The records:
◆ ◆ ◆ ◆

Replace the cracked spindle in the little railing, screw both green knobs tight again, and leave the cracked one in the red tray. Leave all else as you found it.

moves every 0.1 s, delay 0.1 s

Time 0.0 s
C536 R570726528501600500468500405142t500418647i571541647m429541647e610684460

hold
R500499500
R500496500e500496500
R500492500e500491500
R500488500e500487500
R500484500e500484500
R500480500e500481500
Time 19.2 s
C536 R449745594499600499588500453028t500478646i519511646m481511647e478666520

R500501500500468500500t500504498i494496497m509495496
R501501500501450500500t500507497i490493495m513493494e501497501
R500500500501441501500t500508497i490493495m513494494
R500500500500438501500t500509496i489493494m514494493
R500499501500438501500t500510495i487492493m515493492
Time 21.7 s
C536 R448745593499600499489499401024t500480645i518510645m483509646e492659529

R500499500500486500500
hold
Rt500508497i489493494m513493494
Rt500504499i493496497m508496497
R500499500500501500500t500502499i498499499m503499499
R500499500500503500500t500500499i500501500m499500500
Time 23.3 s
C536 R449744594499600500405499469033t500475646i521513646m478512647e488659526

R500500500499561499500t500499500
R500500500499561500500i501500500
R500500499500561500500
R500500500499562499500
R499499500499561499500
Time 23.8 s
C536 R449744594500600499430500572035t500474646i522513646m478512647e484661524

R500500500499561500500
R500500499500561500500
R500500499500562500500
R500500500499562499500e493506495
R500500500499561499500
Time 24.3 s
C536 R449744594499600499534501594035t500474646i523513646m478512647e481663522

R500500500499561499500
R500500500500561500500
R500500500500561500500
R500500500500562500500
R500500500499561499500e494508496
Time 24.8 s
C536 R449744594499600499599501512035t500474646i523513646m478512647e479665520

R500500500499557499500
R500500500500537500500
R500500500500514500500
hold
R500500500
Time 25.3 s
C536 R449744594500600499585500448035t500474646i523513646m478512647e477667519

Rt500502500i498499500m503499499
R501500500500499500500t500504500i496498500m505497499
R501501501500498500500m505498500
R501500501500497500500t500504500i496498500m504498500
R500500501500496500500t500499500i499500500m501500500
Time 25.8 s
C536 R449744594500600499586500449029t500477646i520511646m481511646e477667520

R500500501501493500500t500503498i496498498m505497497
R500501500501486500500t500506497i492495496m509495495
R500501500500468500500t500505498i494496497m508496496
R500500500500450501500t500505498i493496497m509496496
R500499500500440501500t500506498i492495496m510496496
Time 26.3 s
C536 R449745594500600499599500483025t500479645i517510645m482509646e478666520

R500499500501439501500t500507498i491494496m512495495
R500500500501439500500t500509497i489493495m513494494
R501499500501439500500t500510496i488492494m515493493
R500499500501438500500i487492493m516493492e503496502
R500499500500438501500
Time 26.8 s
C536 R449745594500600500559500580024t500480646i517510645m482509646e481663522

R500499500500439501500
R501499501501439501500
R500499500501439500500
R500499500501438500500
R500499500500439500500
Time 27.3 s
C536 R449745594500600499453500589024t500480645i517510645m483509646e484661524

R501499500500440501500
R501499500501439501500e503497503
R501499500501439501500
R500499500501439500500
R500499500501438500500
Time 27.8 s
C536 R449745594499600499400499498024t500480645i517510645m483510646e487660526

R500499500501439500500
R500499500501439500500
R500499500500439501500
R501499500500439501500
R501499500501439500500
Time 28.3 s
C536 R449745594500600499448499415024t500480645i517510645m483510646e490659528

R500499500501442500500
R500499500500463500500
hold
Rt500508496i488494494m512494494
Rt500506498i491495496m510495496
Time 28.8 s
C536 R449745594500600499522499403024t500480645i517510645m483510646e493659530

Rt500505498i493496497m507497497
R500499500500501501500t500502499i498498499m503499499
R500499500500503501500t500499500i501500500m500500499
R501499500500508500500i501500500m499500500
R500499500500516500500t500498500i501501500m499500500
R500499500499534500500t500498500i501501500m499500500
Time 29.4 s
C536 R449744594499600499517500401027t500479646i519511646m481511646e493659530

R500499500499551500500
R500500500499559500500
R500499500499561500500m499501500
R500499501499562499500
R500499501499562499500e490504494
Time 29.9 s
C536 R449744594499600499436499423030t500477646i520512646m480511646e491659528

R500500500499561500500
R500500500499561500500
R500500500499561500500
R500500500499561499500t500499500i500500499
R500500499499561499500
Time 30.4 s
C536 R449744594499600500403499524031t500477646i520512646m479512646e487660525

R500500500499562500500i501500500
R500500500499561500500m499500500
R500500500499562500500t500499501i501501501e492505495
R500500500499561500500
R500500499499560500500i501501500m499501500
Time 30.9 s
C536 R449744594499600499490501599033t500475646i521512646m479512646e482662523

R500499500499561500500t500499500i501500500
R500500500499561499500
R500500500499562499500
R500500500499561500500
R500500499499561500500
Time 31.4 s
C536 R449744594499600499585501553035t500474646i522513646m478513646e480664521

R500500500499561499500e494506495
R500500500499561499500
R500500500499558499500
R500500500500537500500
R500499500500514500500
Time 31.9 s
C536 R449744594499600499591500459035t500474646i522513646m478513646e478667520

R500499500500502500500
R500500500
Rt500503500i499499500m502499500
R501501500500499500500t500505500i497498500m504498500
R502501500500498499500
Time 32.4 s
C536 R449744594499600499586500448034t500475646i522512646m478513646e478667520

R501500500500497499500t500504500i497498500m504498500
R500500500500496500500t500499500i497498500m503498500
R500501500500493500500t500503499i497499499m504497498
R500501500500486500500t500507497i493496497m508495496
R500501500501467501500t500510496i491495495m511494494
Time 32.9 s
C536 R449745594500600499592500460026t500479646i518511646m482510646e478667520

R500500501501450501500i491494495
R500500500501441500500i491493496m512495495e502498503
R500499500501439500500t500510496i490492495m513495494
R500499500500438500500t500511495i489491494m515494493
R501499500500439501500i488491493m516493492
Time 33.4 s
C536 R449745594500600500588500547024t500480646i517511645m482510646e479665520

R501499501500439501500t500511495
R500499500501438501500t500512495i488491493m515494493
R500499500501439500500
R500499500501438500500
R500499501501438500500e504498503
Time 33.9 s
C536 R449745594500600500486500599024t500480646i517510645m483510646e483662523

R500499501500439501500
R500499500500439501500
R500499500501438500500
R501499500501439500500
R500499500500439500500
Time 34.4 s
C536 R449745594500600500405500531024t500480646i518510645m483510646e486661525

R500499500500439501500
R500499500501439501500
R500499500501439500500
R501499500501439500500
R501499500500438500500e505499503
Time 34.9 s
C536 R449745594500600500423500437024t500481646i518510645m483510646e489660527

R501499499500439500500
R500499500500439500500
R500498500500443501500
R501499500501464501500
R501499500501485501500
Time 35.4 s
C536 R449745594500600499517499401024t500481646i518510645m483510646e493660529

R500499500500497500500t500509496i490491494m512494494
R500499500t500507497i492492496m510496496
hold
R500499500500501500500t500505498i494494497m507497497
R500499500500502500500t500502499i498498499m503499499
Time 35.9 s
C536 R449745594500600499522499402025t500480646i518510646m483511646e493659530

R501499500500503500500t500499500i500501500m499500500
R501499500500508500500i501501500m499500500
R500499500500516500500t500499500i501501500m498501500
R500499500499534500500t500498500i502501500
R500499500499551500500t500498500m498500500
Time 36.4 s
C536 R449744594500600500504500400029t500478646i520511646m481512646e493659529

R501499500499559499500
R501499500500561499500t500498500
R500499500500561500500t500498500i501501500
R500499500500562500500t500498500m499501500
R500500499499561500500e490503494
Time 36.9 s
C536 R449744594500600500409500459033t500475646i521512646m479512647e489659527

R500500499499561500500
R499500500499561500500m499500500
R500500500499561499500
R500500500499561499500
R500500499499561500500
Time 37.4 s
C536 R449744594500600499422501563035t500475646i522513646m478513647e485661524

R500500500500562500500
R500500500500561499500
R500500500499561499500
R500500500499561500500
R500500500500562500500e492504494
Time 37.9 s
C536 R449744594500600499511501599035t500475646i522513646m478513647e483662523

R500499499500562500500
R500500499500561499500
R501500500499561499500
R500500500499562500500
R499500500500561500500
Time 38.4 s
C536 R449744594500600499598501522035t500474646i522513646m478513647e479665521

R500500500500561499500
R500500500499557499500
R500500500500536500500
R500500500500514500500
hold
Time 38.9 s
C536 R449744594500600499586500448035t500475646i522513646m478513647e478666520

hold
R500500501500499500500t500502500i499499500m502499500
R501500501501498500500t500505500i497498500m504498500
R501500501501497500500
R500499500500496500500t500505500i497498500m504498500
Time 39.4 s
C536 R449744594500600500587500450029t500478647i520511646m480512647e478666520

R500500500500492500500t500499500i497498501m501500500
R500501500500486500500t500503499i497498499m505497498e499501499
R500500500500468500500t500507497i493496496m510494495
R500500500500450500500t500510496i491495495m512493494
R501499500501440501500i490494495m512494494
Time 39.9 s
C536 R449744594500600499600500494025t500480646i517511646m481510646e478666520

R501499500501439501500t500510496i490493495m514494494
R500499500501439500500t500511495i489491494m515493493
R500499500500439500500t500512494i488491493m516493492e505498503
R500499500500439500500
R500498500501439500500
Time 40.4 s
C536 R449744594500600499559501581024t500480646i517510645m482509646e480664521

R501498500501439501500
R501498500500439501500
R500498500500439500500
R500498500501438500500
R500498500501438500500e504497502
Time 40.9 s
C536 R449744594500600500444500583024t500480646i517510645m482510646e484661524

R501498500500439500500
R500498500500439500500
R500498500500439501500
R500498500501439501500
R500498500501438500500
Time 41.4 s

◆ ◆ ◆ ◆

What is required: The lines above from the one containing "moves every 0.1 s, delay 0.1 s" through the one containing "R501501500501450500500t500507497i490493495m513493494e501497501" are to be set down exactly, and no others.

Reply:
moves every 0.1 s, delay 0.1 s

Time 0.0 s
C536 R570726528501600500468500405142t500418647i571541647m429541647e610684460

hold
R500499500
R500496500e500496500
R500492500e500491500
R500488500e500487500
R500484500e500484500
R500480500e500481500
Time 19.2 s
C536 R449745594499600499588500453028t500478646i519511646m481511647e478666520

R500501500500468500500t500504498i494496497m509495496
R501501500501450500500t500507497i490493495m513493494e501497501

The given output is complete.